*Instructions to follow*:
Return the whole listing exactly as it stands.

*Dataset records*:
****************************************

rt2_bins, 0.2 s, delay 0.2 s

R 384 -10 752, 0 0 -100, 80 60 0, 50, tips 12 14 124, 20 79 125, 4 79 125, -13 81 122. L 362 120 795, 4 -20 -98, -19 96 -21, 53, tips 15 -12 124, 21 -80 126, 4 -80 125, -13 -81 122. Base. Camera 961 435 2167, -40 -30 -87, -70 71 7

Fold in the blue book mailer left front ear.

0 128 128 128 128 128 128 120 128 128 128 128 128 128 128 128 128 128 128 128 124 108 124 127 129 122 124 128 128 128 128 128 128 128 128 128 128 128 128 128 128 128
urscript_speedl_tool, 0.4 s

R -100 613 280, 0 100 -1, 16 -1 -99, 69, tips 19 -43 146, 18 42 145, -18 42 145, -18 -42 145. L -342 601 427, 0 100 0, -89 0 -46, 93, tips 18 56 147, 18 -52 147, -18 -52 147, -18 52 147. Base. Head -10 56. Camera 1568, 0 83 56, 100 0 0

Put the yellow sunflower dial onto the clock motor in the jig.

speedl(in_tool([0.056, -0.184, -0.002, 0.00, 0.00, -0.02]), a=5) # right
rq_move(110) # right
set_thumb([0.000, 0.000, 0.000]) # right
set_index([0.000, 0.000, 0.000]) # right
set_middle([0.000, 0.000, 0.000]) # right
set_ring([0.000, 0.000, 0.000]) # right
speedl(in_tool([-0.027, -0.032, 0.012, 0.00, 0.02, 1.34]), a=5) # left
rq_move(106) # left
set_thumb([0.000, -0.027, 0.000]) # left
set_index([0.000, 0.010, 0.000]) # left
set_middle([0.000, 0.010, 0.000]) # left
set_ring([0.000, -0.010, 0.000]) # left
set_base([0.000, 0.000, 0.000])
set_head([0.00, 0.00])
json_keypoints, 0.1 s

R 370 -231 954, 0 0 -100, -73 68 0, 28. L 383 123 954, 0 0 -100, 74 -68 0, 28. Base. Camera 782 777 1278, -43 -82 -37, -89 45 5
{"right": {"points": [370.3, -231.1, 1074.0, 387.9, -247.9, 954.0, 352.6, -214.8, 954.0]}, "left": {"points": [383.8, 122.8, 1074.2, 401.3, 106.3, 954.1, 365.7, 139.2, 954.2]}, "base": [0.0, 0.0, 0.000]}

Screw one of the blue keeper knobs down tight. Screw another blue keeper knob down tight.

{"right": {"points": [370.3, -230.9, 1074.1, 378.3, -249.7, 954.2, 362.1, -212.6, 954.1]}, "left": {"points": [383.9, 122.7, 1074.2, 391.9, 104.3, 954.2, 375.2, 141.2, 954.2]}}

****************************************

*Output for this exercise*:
rt2_bins, 0.2 s, delay 0.2 s

R 384 -10 752, 0 0 -100, 80 60 0, 50, tips 12 14 124, 20 79 125, 4 79 125, -13 81 122. L 362 120 795, 4 -20 -98, -19 96 -21, 53, tips 15 -12 124, 21 -80 126, 4 -80 125, -13 -81 122. Base. Camera 961 435 2167, -40 -30 -87, -70 71 7

Fold in the blue book mailer left front ear.

0 128 128 128 128 128 128 120 128 128 128 128 128 128 128 128 128 128 128 128 124 108 124 127 129 122 124 128 128 128 128 128 128 128 128 128 128 128 128 128 128 128
urscript_speedl_tool, 0.4 s

R -100 613 280, 0 100 -1, 16 -1 -99, 69, tips 19 -43 146, 18 42 145, -18 42 145, -18 -42 145. L -342 601 427, 0 100 0, -89 0 -46, 93, tips 18 56 147, 18 -52 147, -18 -52 147, -18 52 147. Base. Head -10 56. Camera 1568, 0 83 56, 100 0 0

Put the yellow sunflower dial onto the clock motor in the jig.

speedl(in_tool([0.056, -0.184, -0.002, 0.00, 0.00, -0.02]), a=5) # right
rq_move(110) # right
set_thumb([0.000, 0.000, 0.000]) # right
set_index([0.000, 0.000, 0.000]) # right
set_middle([0.000, 0.000, 0.000]) # right
set_ring([0.000, 0.000, 0.000]) # right
speedl(in_tool([-0.027, -0.032, 0.012, 0.00, 0.02, 1.34]), a=5) # left
rq_move(106) # left
set_thumb([0.000, -0.027, 0.000]) # left
set_index([0.000, 0.010, 0.000]) # left
set_middle([0.000, 0.010, 0.000]) # left
set_ring([0.000, -0.010, 0.000]) # left
set_base([0.000, 0.000, 0.000])
set_head([0.00, 0.00])
json_keypoints, 0.1 s

R 370 -231 954, 0 0 -100, -73 68 0, 28. L 383 123 954, 0 0 -100, 74 -68 0, 28. Base. Camera 782 777 1278, -43 -82 -37, -89 45 5
{"right": {"points": [370.3, -231.1, 1074.0, 387.9, -247.9, 954.0, 352.6, -214.8, 954.0]}, "left": {"points": [383.8, 122.8, 1074.2, 401.3, 106.3, 954.1, 365.7, 139.2, 954.2]}, "base": [0.0, 0.0, 0.000]}

Screw one of the blue keeper knobs down tight. Screw another blue keeper knob down tight.

{"right": {"points": [370.3, -230.9, 1074.1, 378.3, -249.7, 954.2, 362.1, -212.6, 954.1]}, "left": {"points": [383.9, 122.7, 1074.2, 391.9, 104.3, 954.2, 375.2, 141.2, 954.2]}}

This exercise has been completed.